Hoy, cerca de 13 mil personas que se reconocen de las Farc, entre miembros activos y colaboradores, se han reinsertado a la vida civil. Los que hicieron parte de la tropa todavía se encuentran en zonas de tránsito (Espacios Territoriales de Capacitación y Reincorporación), algunos en condiciones bastante precarias y sometidos a riesgo de agresión como la abandonada sede de Ituango. Imagen: Pares.

La guerrilla no puede reclamar la violencia como un factor de cambio significativo para el país, por el contrario, con ella como disculpa, el establecimiento desorbitó las fuerzas militares, refrenó la protesta social con rudeza y abuso legal, ahondó la expoliación neoliberal, patentizó la corrupción, propició abusos a los derechos humanos y el aniquilamiento del liderazgo social. La lucha armada fue un trágico fracaso.


La derecha no puede seguir cobrando venganza del desafío insurgente al statu quo. Menos distorsionar la realidad para convertir una fuerza desmovilizada en factor de temor institucional y la posibilidad de ascenso al poder de las fuerzas de oposición como una amenaza de apocalipsis para cerrarle ilegítimamente las puertas a las necesarias reformas que demanda el país en el marco del Estado Social de Derecho. Tampoco desconocer la tranquilidad que trajo el acuerdo a buena parte del territorio nacional, hoy azotado por otros factores.

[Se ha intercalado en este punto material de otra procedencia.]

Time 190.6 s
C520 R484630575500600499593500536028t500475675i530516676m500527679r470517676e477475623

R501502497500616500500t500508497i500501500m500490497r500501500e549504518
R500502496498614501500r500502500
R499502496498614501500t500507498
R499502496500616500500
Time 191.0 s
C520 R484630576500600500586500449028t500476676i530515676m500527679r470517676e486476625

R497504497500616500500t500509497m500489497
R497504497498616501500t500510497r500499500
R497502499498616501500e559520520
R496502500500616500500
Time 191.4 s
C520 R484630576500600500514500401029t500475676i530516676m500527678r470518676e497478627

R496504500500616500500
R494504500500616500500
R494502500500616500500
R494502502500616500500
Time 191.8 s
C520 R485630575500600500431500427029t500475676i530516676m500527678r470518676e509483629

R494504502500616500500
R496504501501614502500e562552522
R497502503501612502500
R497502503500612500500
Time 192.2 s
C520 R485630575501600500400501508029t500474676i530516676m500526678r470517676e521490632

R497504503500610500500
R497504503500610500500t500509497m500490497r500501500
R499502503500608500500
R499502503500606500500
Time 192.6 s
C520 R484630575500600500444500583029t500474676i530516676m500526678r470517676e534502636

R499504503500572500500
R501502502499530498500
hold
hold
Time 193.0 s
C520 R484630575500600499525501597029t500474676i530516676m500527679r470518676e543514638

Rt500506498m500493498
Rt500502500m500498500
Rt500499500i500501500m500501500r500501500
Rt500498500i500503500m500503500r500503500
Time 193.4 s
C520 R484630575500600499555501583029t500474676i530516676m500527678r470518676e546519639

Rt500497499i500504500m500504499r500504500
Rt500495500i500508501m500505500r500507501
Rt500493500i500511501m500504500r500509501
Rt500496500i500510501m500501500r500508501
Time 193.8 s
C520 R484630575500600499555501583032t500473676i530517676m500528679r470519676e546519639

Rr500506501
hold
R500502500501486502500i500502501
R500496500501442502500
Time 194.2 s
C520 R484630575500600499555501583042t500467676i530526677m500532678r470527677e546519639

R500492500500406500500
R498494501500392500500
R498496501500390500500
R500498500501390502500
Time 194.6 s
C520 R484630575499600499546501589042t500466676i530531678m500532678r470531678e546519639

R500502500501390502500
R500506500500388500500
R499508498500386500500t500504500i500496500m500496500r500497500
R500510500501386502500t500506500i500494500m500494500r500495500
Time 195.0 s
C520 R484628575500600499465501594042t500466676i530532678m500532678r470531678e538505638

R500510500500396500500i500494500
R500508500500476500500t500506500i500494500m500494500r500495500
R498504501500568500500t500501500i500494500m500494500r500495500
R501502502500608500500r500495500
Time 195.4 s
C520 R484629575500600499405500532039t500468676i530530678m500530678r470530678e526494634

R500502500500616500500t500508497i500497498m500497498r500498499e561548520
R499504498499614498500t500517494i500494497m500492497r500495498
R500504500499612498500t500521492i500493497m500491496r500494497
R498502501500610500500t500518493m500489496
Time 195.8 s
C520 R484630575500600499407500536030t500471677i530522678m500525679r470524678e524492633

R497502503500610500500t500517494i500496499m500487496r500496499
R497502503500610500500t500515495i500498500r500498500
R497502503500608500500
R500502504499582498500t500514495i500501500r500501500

En un país del Siglo XXI, en el que tantas cosas han cambiado, ¿habrá posibilidad de convivencia y respeto de las reglas de juego en una democracia legítima? Todos los liderazgos debería recapacitar sobre que en este período no están en juego solo sus pretensiones y visión sino la posibilidad urgente de modernizar el país. Los electores tienen el reto de superar su papel de seguidores y asumirse ciudadanos, darle una oportunidad a la paz y superar para siempre el fardo de la guerra.